INSENSÍVEL
BRUNA BORGES COSTA
Estava com um de seus impecáveis paletós
preto, chamando atenção daquelas pessoas que já iriam reparar nele mesmo que
estivesse usando farrapos para se cobrir. Permanecia tão ereto que parecia uma
estátua.
Não só pela postura, merecia essa
comparação. Os membros rígidos e o olhar fixo contribuíam para transformar
aquele rapaz em um manequim. A sua frente, o caixão do pai e, logo em seguida,
o de sua mãe.
Adolfo era um homem feito e tinha como
única esposa o trabalho. Estava sempre em uma correria tão fatal que quase não
percebia a velhice dos pais. Agora, olhando para os rostos dos falecidos, ele
via as linhas profundas, os olhos fundos, a pele enrugada. As pessoas na sala
faziam especulações indiscretas sobre a morte dos senhores.

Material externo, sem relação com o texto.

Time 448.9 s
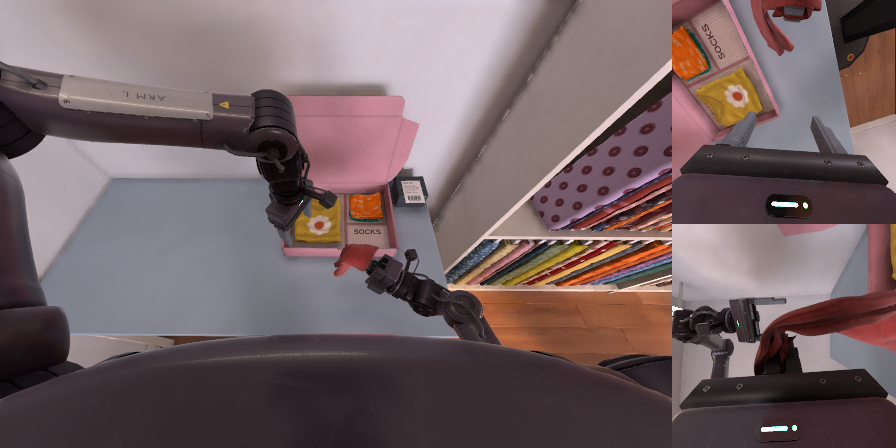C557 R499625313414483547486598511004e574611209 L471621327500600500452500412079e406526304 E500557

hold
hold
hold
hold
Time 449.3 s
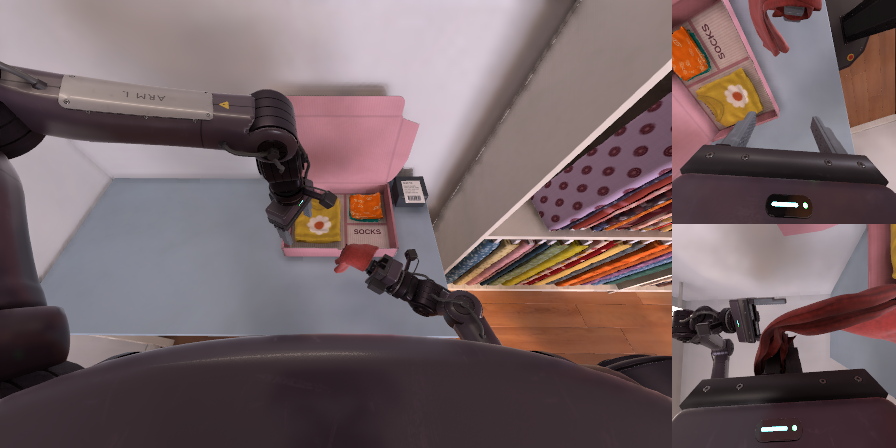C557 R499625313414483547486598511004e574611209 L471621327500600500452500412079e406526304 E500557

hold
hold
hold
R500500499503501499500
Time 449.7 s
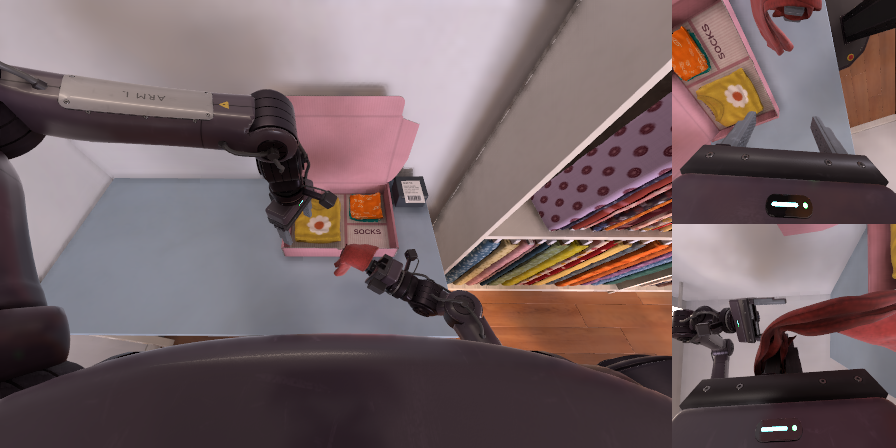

Alguns achavam que o próprio filho teria
matado a mãe, pois sabia dos problemas cardíacos do pai e devia estar cobiçando
alguma herança. Outros eram mais razoáveis e simplesmente falavam do quando o
rapaz parecia inabalável, tranquilo demais com
a dupla perda, que estava sofrendo em
plena segunda-feira.
“Filho desnaturado” era o que mais se
ouvia entre as beatas amigas da defunta. Afonso, por sorte ou azar, não
conseguia ouvir nada. Estava envolto em seus próprios pensamentos de maneira
definitiva. Já não tinha o que aprendera a chamar de família, e agora, só no
mundo, não tinha mais chão.
Não conseguia chorar, o que sentia era uma
queimação na garganta, um embaraço. Talvez castigo, meu Deus, pelas palavras
que quis dizer a seus pais e acabou não dizendo. Sua personalidade introvertida
sempre havia lhe custado caro.
Atrás dele, vinha caminhando lentamente
uma figura alta, equilibrada em um salto alto, esguia, trajando um vestido
preto que lambia suas curvas. Era sua ex-mulher, Claudia. Ela parou do lado
dele, mas não lhe dirigiu uma palavra sequer. Sua postura não mudou, seu olhar
não mudou, mas ele sabia que Claudia estava ali, reconhecia o perfume. — Eu já
deveria saber, não é, Afonso. Seus pais partem e nem uma lágrima sequer! — não
obteve resposta. Agora uma brisa leve agitava o rosto do homem que um dia ela
pensou amar. — Você é mesmo um insensível. E naquele momento, insensibilidade
maior não houve, e Afonso, perdendo a compostura, olhou-a por um segundo e
falou:
-Você não sabe de nada.
E não sabia mesmo. Claudia nunca iria
saber como dói sentir uma dor e não saber externar.